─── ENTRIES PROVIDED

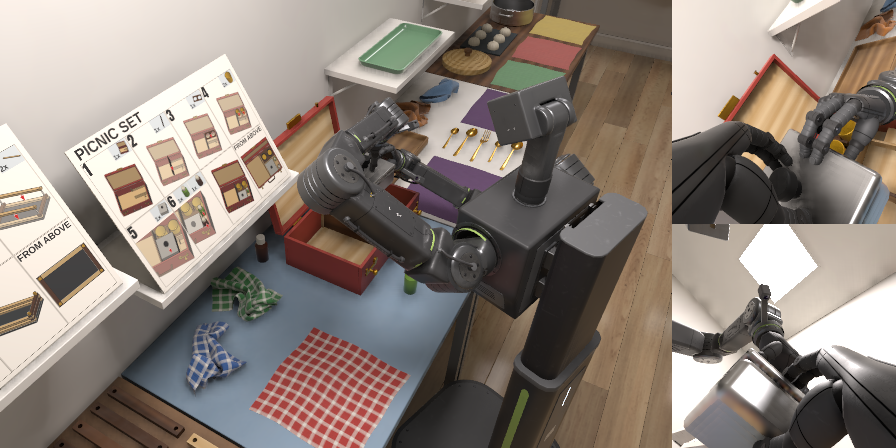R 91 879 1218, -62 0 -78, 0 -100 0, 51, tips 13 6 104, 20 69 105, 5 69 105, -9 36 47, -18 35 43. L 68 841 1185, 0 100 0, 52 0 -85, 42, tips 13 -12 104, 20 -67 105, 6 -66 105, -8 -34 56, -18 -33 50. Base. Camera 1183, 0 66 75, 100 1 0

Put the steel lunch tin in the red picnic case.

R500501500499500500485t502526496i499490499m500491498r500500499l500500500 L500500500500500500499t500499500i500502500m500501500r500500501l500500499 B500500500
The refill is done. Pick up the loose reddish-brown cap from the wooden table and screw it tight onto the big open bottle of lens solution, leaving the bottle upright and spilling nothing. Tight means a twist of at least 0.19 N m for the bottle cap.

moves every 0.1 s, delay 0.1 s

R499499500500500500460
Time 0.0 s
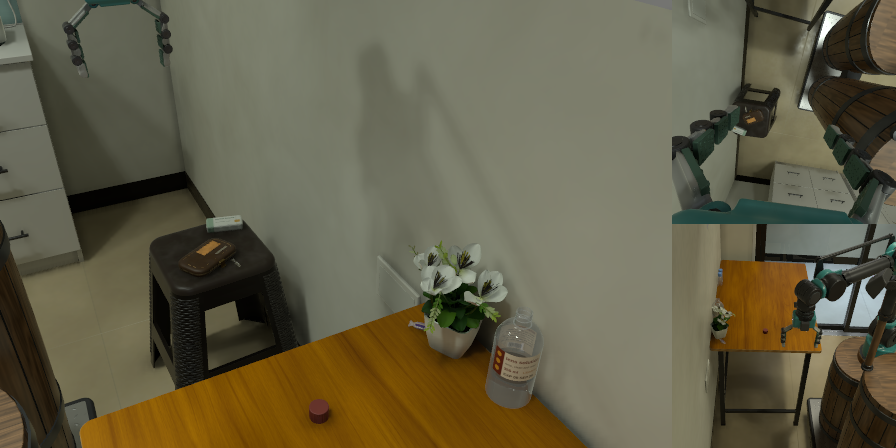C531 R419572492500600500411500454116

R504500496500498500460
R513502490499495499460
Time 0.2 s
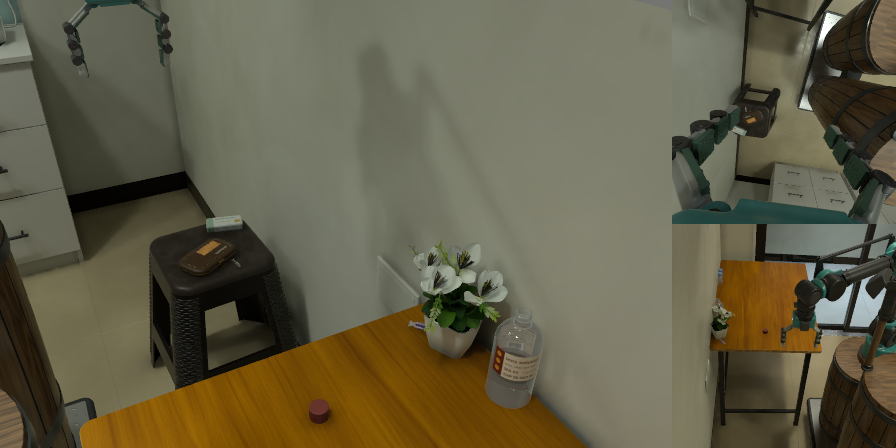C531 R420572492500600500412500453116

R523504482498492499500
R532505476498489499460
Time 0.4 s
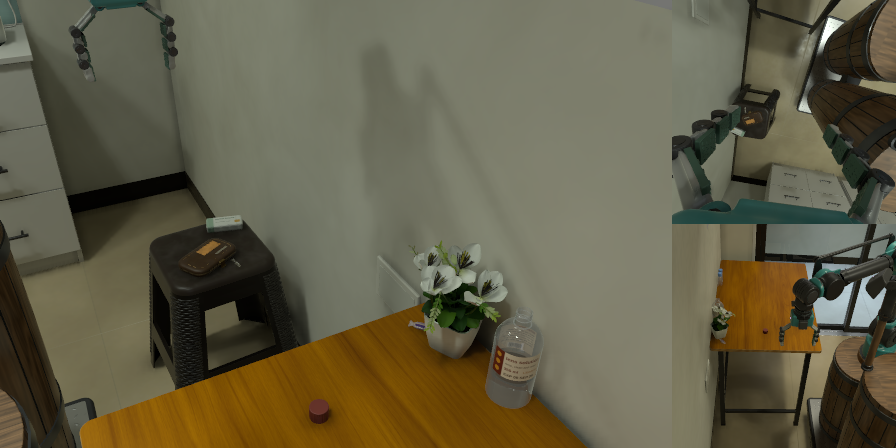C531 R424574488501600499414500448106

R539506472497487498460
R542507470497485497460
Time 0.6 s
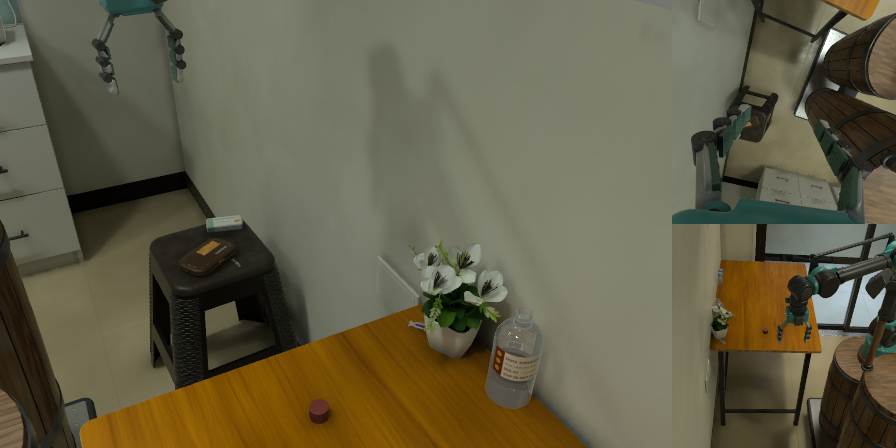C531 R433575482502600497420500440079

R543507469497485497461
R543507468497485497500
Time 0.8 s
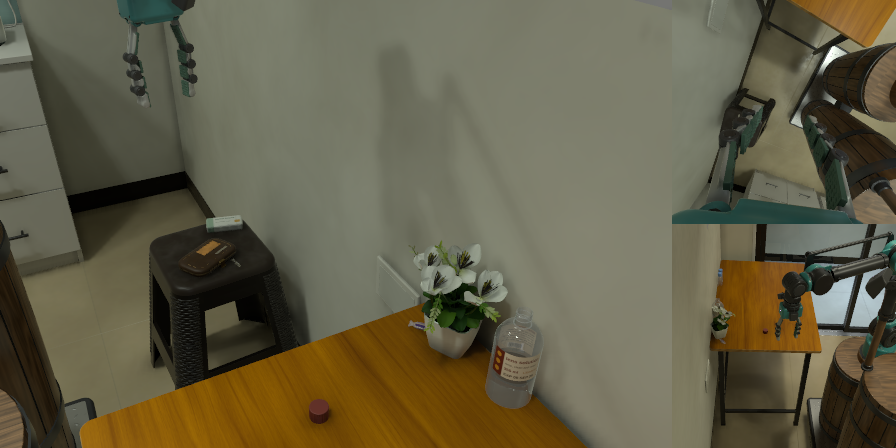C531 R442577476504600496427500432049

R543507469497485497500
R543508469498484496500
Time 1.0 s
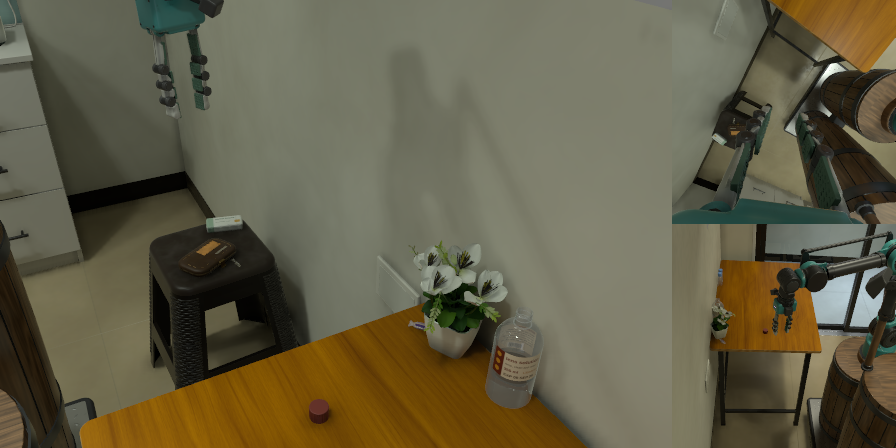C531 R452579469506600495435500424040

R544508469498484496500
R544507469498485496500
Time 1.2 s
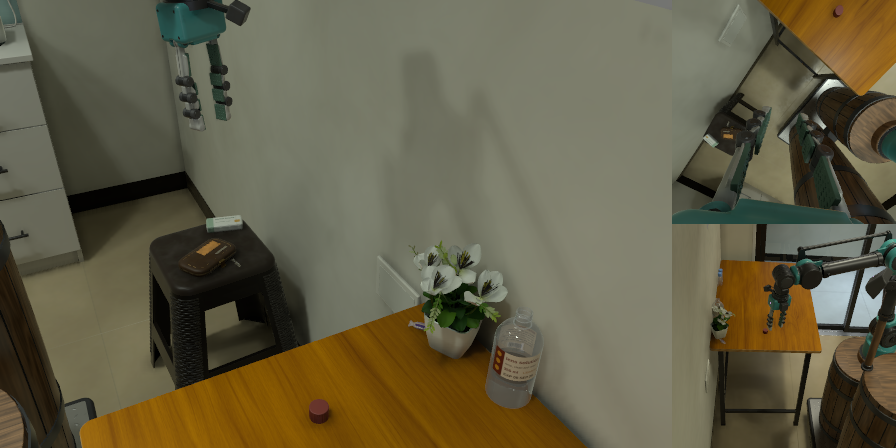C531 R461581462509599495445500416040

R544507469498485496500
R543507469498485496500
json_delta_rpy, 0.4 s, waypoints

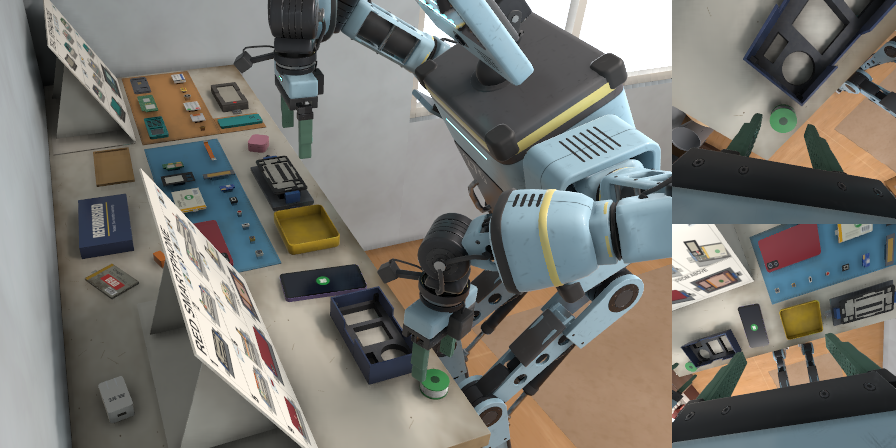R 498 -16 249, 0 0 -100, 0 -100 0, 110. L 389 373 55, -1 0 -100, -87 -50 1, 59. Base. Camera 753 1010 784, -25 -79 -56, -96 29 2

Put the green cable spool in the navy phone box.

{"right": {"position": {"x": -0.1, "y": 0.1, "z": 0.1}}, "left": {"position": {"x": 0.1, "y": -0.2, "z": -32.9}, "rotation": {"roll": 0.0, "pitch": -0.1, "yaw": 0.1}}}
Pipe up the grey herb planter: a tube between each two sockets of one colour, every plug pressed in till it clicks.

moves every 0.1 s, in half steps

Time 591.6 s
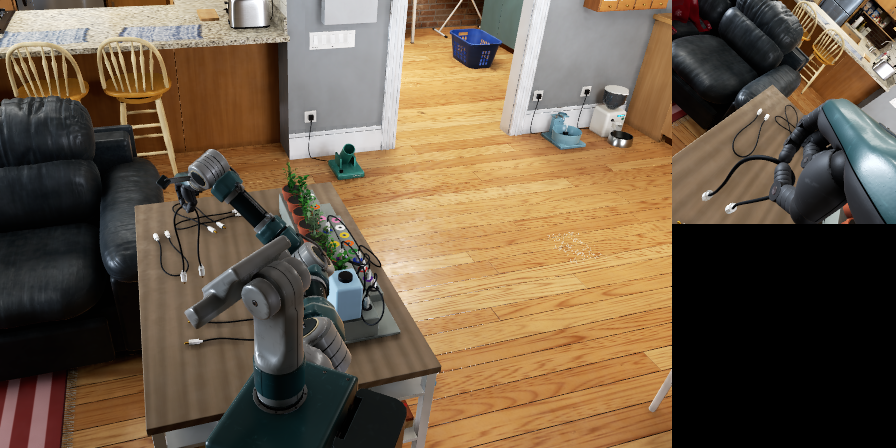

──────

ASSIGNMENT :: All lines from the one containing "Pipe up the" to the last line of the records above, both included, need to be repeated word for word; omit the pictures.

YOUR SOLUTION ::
Pipe up the grey herb planter: a tube between each two sockets of one colour, every plug pressed in till it clicks.

moves every 0.1 s, in half steps

Time 591.6 s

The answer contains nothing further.